Quelques pays de l’UE, parmi lesquels le Royaume-Uni, la Suède et la Belgique sont disposés à appuyer la position des Etats-Unis, entre autre parce que ” si la demande de la Bolivie est acceptée, elle créera un précédent et menacera la Convention de 1961 ainsi que la crédibilité politique de l’UE concernant les drogues et le narcotrafic “.
Toutefois, présenter des objections à la proposition bolivienne implique une violation flagrante de la Déclaration des Nations-Unies sur les droits des Peuples Indigènes adoptée en 2007, qui reconnaît le droit des peuples indigènes à “maintenir, contrôler, protéger et développer son héritage culturel, ses savoirs et son expression traditionnelle.”
Il n’existe aucun document scientifique sérieux qui apporterait la preuve que la consommation de feuilles de coca a des effets négatifs sur la santé physique ou mentale de l’être humain. Au contraire, un bon nombre de rapports d’experts andins et internationaux affirme que cette consommation a des effets bénéfiques pour le corps et apporte bien-être au consommateur.
L’opposition éventuelle de l’Europe à la proposition bolivienne est orientée par des motifs extérieurs à la thématique de la coca. Les vraies raisons sont liées à la peur de ce qui pourrait se passer concernant la Convention Unique lorsque l’on aura reconnu officiellement qu’elle contient des erreurs.
Si l’ONU était obligée d’admettre que la prohibition internationale de plantes comme la coca, le cannabis ou le pavot est fondée sur des erreurs, alors la base de la politique des drogues dans pratiquement tous les pays du monde se volatiliserait.
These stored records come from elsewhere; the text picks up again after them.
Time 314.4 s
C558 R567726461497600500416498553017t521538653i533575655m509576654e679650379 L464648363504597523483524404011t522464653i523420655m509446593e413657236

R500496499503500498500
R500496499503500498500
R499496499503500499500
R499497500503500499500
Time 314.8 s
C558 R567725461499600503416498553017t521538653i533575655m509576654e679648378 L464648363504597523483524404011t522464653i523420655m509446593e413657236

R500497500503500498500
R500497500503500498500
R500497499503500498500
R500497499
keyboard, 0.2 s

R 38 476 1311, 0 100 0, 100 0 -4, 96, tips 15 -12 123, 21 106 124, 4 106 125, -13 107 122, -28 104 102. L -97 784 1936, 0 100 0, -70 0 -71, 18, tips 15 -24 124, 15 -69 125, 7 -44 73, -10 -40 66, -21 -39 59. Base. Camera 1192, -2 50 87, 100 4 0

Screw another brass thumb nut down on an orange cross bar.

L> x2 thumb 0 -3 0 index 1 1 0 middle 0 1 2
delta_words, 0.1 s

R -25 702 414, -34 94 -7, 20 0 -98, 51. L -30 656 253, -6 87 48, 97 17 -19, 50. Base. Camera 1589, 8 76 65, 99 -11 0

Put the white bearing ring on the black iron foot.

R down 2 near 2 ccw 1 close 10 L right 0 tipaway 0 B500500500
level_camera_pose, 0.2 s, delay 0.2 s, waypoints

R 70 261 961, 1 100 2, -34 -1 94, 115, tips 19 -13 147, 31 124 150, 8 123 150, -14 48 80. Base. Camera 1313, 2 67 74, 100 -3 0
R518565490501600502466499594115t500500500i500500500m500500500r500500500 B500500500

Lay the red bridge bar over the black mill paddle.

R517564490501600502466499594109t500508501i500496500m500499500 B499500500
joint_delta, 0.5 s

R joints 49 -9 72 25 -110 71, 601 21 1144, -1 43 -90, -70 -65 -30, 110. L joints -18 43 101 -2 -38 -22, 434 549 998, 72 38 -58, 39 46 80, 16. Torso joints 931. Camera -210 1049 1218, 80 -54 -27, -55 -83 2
La lutte se poursuit entre la légitimité d’une culture ancestrale et la crédibilité des gouvernements dominants dans le monde. C’est David contre Goliath. On espère que le gouvernement bolivien prépare bien sa stratégie au cas où se présenteraient des objections à leur demande. L’issue qu’offre l’ONU est l’organisation d’une conférence pour présenter la proposition en détail, mais ça ne serait sans doute qu’une perte de temps.
Il vaudrait mieux que la Bolivie, invoquant le fait que l’état bolivien s’est complètement rénové en 2009 avec l’approbation d’une nouvelle Constitution, décide de reconsidérer tous les engagements internationaux pris par l’état précédent, et parmi eux la Convention Unique de 1961.
Si le monde n’accepte pas la feuille de coca, la Bolivie n’aura pas d’autre option que celle de renoncer à la Convention Unique et éventuellement la signer de nouveau mais en faisant exception de tous les articles contraires à la Constitution Politique de l’Etat Pluri-national, qui dit dans son article 384:
L’Etat protège la coca originaire et ancestrale en tant que patrimoine culturel, ressource renouvelable naturelle de la biodiversité de Bolivie, et comme facteur de cohésion sociale; dans son état naturel ce n’est pas un stupéfiant. La revalorisation, la production, la commercialisation et l’industrialisation seront régies par la loi.